The Text of the Abraham Accords Emphasizes Not Just Common Interests, but Mutual Respect

Until last week, the actual text of the agreement signed on the White House lawn between Israel on the one hand and the United Arab Emirates and Bahrain on the other was not available to the public. Now that it is, it is clear just how revolutionary this event is—contrary to those critics who have claimed that it is merely a pro-forma acknowledgment of political realities. Alan Baker explains.

[The accords] include in the ninth preambular paragraph a specific and unique reference to the Arab and Jewish common heritage, as descendants of Abraham, and the concomitant need “to foster in the Middle East a reality in which Muslims, Jews, Christians, and peoples of all faiths, denominations, beliefs, and nationalities live in, and are committed to, a spirit of coexistence, mutual understanding, and respect.”

Preambular paragraphs nine and ten refer to efforts to achieve a just, comprehensive, realistic, and enduring solution to the Israel-Palestinian conflict that “meets the legitimate needs and aspirations of both peoples, and to advance comprehensive Middle East peace, stability, and prosperity.”

The use of the term “realistic” in this context is indicative of an acknowledgment by both parties of the need for practical and pragmatic ideas to solve the conflict with the Palestinians, rather than unrealistic claims, empty clichés, and buzzwords.

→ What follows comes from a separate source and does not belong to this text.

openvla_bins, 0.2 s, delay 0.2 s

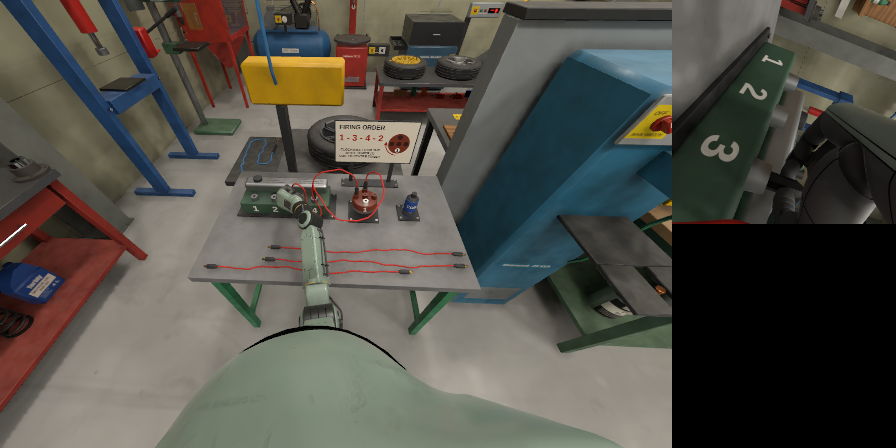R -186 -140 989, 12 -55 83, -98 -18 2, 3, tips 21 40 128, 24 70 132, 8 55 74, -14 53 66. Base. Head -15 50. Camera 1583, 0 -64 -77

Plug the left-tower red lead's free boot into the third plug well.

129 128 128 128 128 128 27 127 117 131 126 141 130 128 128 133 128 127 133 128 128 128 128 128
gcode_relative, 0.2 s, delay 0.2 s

In other words, the Abraham Accords constitute an acceptance of Israel as a Jewish state and a permanent fixture in the Middle East, and the rejection of the anti-Semitism that has permeated Arab societies for the past century. Baker continues:

The instruments signed in Washington [thus] represent a significant symbolic and substantive breakthrough in the relationships between Israel and the Arab world. This will undoubtedly be further developed as the relationships strengthen, and mutual confidence and good faith are enhanced. It is regrettable that critics of this development and the documents signed in Washington prefer to allow partisan views and personal antagonism to color their reasoning, rather than to acknowledge this development on its merits.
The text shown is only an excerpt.